Without this authorization, a compromised satellite could forge health data for any system: suppress a real outage, raise false alarms, or inject payloads into charts and aggregates. The per-connection set is pod-local transport bookkeeping (declareNonReactiveState); the authoritative assignment set lives in the durable healthcheck tables and is re-read on every push.
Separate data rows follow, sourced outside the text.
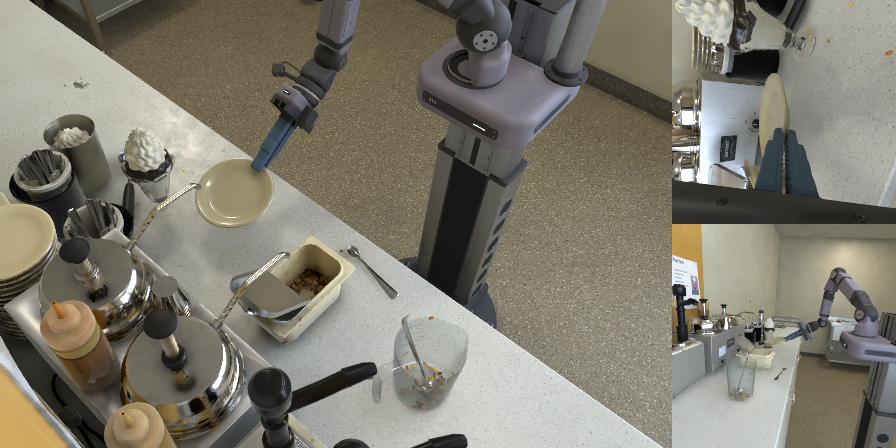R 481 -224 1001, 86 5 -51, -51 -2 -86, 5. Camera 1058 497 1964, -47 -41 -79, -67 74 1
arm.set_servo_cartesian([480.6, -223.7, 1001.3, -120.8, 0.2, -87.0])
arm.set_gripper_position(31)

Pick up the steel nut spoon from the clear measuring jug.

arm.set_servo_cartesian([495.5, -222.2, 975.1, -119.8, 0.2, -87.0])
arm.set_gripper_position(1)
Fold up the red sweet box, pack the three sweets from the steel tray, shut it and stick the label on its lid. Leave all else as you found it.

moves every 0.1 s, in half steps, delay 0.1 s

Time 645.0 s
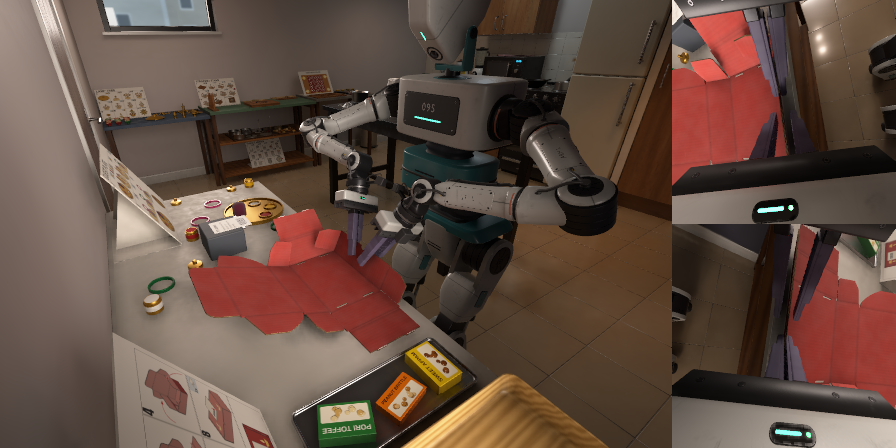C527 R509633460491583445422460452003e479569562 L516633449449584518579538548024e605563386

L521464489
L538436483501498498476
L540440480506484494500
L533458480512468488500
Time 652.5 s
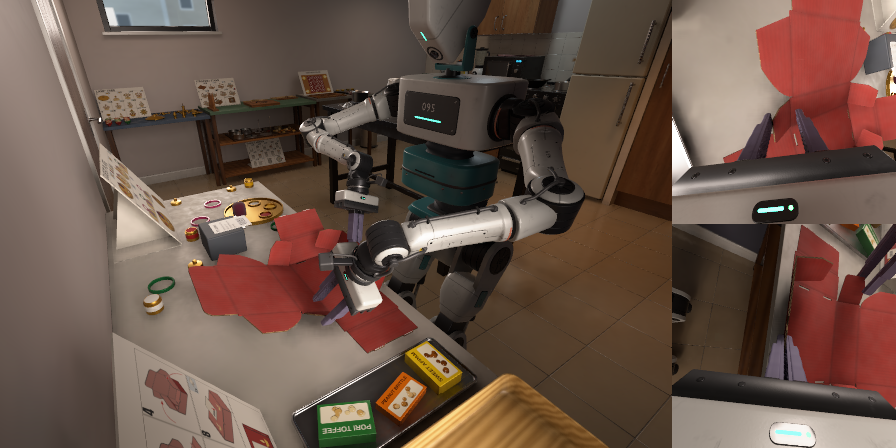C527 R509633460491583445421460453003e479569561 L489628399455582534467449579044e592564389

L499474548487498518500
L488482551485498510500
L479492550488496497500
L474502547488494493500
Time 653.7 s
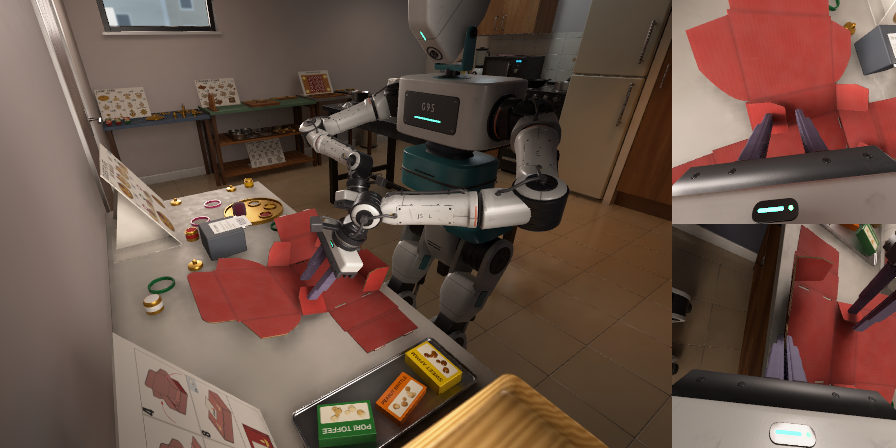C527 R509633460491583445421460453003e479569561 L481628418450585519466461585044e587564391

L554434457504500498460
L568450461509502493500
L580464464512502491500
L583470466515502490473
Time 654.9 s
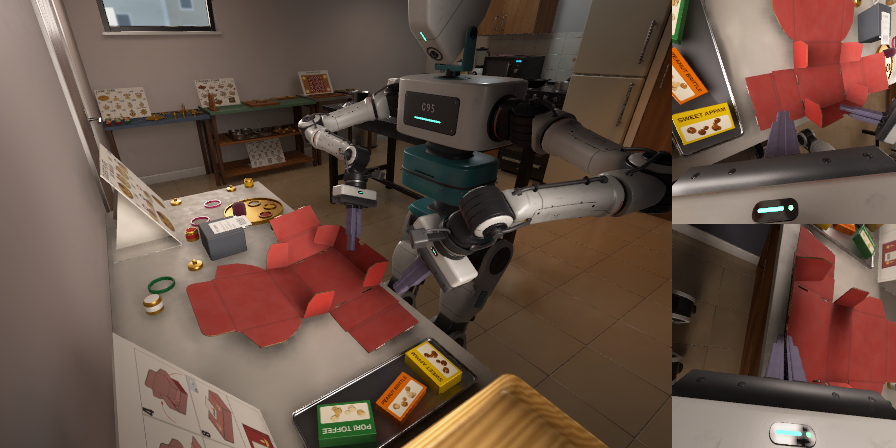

The satellite sends a heartbeat every 15 seconds; the core treats it as offline after 45 seconds (three missed beats). The single durable source of truth for liveness is the lastHeartbeatAt column on the satellites table: the reactive satellite-connection entity’s status and lastSeenAt are computed on read from it, so the entity is globally consistent from any pod and self-heals - a stale row reads offline once the heartbeat ages past the threshold, even if the pod that owned the socket crashed without writing offline. The pod-local live-socket registry exists only to route control messages (config pushes, script-package refreshes, shutdowns) to a socket this pod physically holds; it is transport infrastructure, never the queryable state.

Beyond assignments and results, the core can push:

  • config_updated - the refreshed assignment set after any change.
  • refresh_script_packages - reconcile to a new script-package lockfile hash (best-effort liveness; the assignment-carried hash is the durable backstop).
  • sandbox_policy - the new global sandbox policy on change (push-on-change relay; the policy in authenticated is the durable backstop).
  • script_package_manifest / script_package_blob - replies to the satellite’s content-addressed package-sync requests, so the satellite pulls packages from the core over the authenticated channel rather than a separate HTTP surface.
  • shutdown - sent on token revocation; the satellite disconnects cleanly.